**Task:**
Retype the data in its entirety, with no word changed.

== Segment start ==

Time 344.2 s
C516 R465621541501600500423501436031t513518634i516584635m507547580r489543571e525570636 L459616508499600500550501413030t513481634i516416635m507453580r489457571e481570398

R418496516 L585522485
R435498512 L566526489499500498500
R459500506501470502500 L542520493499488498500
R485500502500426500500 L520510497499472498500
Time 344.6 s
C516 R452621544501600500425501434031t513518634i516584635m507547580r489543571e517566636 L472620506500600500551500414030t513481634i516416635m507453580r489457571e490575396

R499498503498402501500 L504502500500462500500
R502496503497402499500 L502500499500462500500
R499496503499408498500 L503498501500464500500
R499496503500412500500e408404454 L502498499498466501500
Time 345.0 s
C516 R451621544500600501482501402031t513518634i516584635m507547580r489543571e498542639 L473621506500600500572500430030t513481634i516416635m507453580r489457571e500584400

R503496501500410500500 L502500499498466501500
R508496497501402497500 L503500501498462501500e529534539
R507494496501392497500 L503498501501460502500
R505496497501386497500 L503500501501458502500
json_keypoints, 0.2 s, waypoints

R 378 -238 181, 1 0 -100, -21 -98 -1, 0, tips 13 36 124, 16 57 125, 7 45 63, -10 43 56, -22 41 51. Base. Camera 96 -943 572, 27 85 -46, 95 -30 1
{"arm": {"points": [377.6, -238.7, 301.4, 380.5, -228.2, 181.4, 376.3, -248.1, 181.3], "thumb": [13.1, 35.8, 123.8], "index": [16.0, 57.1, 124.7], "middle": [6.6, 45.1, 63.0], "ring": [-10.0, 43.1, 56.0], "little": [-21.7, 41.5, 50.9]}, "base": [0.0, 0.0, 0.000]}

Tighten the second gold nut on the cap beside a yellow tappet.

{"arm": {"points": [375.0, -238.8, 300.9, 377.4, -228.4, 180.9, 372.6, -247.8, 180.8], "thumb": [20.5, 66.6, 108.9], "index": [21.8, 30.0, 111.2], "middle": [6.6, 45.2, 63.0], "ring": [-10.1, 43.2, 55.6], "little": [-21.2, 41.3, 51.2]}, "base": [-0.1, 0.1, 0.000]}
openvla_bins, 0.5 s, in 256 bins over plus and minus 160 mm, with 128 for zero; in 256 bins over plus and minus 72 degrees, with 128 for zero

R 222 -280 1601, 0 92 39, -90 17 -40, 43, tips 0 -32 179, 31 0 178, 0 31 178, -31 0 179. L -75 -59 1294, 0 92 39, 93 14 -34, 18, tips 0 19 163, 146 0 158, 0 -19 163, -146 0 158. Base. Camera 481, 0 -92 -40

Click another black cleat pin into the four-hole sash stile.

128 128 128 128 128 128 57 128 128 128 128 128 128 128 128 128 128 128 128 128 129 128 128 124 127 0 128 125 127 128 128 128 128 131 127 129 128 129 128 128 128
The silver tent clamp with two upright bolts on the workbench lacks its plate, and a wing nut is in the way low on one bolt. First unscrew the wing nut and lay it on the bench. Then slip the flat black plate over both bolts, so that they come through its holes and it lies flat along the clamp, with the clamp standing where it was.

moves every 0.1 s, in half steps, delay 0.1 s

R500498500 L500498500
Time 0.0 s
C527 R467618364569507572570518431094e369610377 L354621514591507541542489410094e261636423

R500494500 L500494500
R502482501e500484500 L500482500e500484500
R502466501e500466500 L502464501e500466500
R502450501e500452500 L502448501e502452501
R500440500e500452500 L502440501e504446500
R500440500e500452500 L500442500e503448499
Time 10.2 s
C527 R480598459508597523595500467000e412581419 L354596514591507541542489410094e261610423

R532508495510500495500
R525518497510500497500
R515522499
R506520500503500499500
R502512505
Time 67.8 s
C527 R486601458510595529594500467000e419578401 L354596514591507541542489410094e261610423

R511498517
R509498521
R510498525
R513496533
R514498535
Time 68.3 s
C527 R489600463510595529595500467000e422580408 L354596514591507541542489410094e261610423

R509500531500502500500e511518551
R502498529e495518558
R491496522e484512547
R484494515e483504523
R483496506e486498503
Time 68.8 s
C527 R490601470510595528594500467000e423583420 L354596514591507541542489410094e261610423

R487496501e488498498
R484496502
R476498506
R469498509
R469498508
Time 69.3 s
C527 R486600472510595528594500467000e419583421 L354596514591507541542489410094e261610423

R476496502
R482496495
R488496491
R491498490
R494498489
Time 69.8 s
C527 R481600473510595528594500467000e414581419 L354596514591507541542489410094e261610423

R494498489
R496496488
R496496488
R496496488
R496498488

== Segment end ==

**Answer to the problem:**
Time 344.2 s
C516 R465621541501600500423501436031t513518634i516584635m507547580r489543571e525570636 L459616508499600500550501413030t513481634i516416635m507453580r489457571e481570398

R418496516 L585522485
R435498512 L566526489499500498500
R459500506501470502500 L542520493499488498500
R485500502500426500500 L520510497499472498500
Time 344.6 s
C516 R452621544501600500425501434031t513518634i516584635m507547580r489543571e517566636 L472620506500600500551500414030t513481634i516416635m507453580r489457571e490575396

R499498503498402501500 L504502500500462500500
R502496503497402499500 L502500499500462500500
R499496503499408498500 L503498501500464500500
R499496503500412500500e408404454 L502498499498466501500
Time 345.0 s
C516 R451621544500600501482501402031t513518634i516584635m507547580r489543571e498542639 L473621506500600500572500430030t513481634i516416635m507453580r489457571e500584400

R503496501500410500500 L502500499498466501500
R508496497501402497500 L503500501498462501500e529534539
R507494496501392497500 L503498501501460502500
R505496497501386497500 L503500501501458502500
json_keypoints, 0.2 s, waypoints

R 378 -238 181, 1 0 -100, -21 -98 -1, 0, tips 13 36 124, 16 57 125, 7 45 63, -10 43 56, -22 41 51. Base. Camera 96 -943 572, 27 85 -46, 95 -30 1
{"arm": {"points": [377.6, -238.7, 301.4, 380.5, -228.2, 181.4, 376.3, -248.1, 181.3], "thumb": [13.1, 35.8, 123.8], "index": [16.0, 57.1, 124.7], "middle": [6.6, 45.1, 63.0], "ring": [-10.0, 43.1, 56.0], "little": [-21.7, 41.5, 50.9]}, "base": [0.0, 0.0, 0.000]}

Tighten the second gold nut on the cap beside a yellow tappet.

{"arm": {"points": [375.0, -238.8, 300.9, 377.4, -228.4, 180.9, 372.6, -247.8, 180.8], "thumb": [20.5, 66.6, 108.9], "index": [21.8, 30.0, 111.2], "middle": [6.6, 45.2, 63.0], "ring": [-10.1, 43.2, 55.6], "little": [-21.2, 41.3, 51.2]}, "base": [-0.1, 0.1, 0.000]}
openvla_bins, 0.5 s, in 256 bins over plus and minus 160 mm, with 128 for zero; in 256 bins over plus and minus 72 degrees, with 128 for zero

R 222 -280 1601, 0 92 39, -90 17 -40, 43, tips 0 -32 179, 31 0 178, 0 31 178, -31 0 179. L -75 -59 1294, 0 92 39, 93 14 -34, 18, tips 0 19 163, 146 0 158, 0 -19 163, -146 0 158. Base. Camera 481, 0 -92 -40

Click another black cleat pin into the four-hole sash stile.

128 128 128 128 128 128 57 128 128 128 128 128 128 128 128 128 128 128 128 128 129 128 128 124 127 0 128 125 127 128 128 128 128 131 127 129 128 129 128 128 128
The silver tent clamp with two upright bolts on the workbench lacks its plate, and a wing nut is in the way low on one bolt. First unscrew the wing nut and lay it on the bench. Then slip the flat black plate over both bolts, so that they come through its holes and it lies flat along the clamp, with the clamp standing where it was.

moves every 0.1 s, in half steps, delay 0.1 s

R500498500 L500498500
Time 0.0 s
C527 R467618364569507572570518431094e369610377 L354621514591507541542489410094e261636423

R500494500 L500494500
R502482501e500484500 L500482500e500484500
R502466501e500466500 L502464501e500466500
R502450501e500452500 L502448501e502452501
R500440500e500452500 L502440501e504446500
R500440500e500452500 L500442500e503448499
Time 10.2 s
C527 R480598459508597523595500467000e412581419 L354596514591507541542489410094e261610423

R532508495510500495500
R525518497510500497500
R515522499
R506520500503500499500
R502512505
Time 67.8 s
C527 R486601458510595529594500467000e419578401 L354596514591507541542489410094e261610423

R511498517
R509498521
R510498525
R513496533
R514498535
Time 68.3 s
C527 R489600463510595529595500467000e422580408 L354596514591507541542489410094e261610423

R509500531500502500500e511518551
R502498529e495518558
R491496522e484512547
R484494515e483504523
R483496506e486498503
Time 68.8 s
C527 R490601470510595528594500467000e423583420 L354596514591507541542489410094e261610423

R487496501e488498498
R484496502
R476498506
R469498509
R469498508
Time 69.3 s
C527 R486600472510595528594500467000e419583421 L354596514591507541542489410094e261610423

R476496502
R482496495
R488496491
R491498490
R494498489
Time 69.8 s
C527 R481600473510595528594500467000e414581419 L354596514591507541542489410094e261610423

R494498489
R496496488
R496496488
R496496488
R496498488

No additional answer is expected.